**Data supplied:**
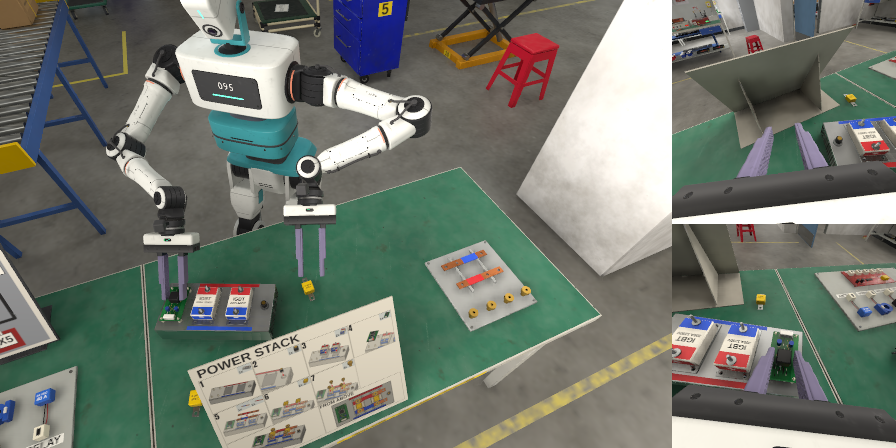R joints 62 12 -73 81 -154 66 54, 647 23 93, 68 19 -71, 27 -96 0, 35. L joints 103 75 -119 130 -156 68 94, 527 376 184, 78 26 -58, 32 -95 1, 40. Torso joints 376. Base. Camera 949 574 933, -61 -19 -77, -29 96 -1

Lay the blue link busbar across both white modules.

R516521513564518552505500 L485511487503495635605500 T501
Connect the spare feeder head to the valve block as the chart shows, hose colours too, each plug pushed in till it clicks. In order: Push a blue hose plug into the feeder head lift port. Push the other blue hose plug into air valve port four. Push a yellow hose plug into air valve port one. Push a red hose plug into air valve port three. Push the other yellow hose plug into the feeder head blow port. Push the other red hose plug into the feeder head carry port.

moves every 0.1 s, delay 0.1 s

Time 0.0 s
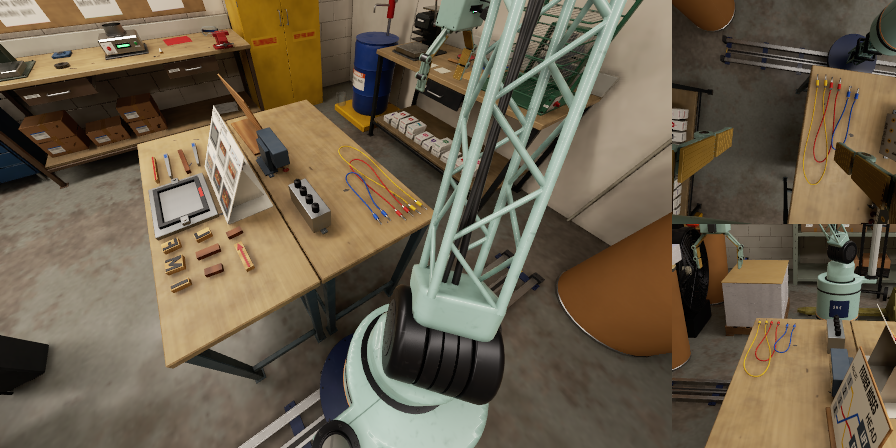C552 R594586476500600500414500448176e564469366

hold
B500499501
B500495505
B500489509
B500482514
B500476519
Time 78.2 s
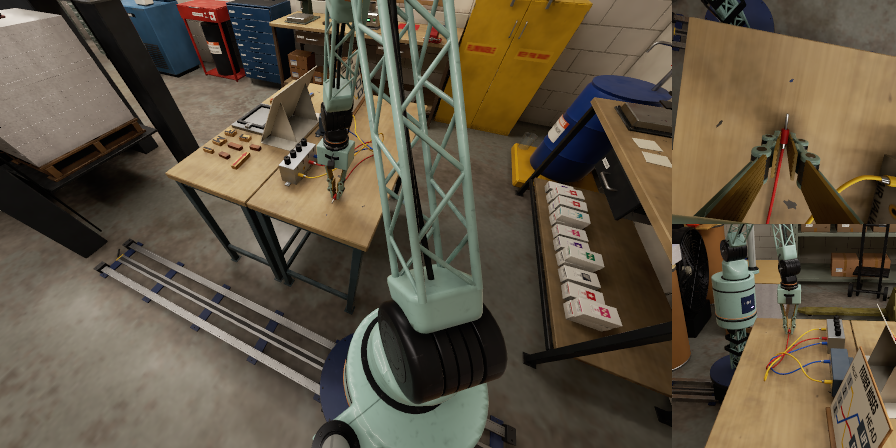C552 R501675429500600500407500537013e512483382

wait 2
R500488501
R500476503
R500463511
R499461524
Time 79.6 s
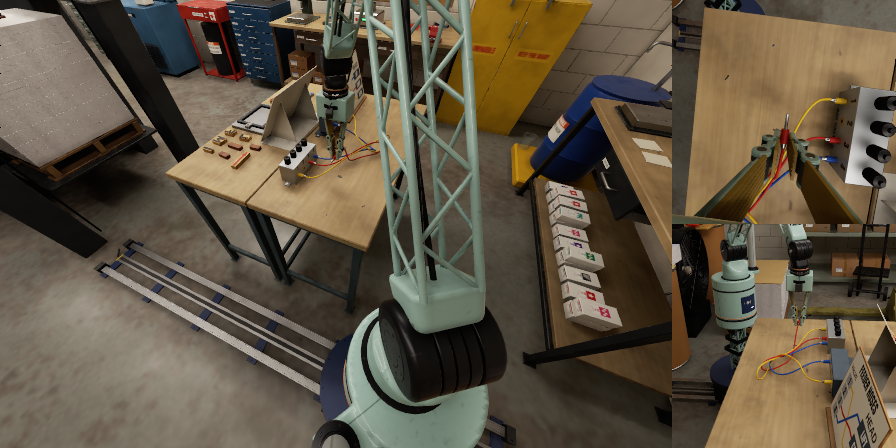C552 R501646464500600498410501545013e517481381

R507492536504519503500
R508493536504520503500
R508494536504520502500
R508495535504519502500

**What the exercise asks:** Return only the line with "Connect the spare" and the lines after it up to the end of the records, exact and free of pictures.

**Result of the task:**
Connect the spare feeder head to the valve block as the chart shows, hose colours too, each plug pushed in till it clicks. In order: Push a blue hose plug into the feeder head lift port. Push the other blue hose plug into air valve port four. Push a yellow hose plug into air valve port one. Push a red hose plug into air valve port three. Push the other yellow hose plug into the feeder head blow port. Push the other red hose plug into the feeder head carry port.

moves every 0.1 s, delay 0.1 s

Time 0.0 s
C552 R594586476500600500414500448176e564469366

hold
B500499501
B500495505
B500489509
B500482514
B500476519
Time 78.2 s
C552 R501675429500600500407500537013e512483382

wait 2
R500488501
R500476503
R500463511
R499461524
Time 79.6 s
C552 R501646464500600498410501545013e517481381

R507492536504519503500
R508493536504520503500
R508494536504520502500
R508495535504519502500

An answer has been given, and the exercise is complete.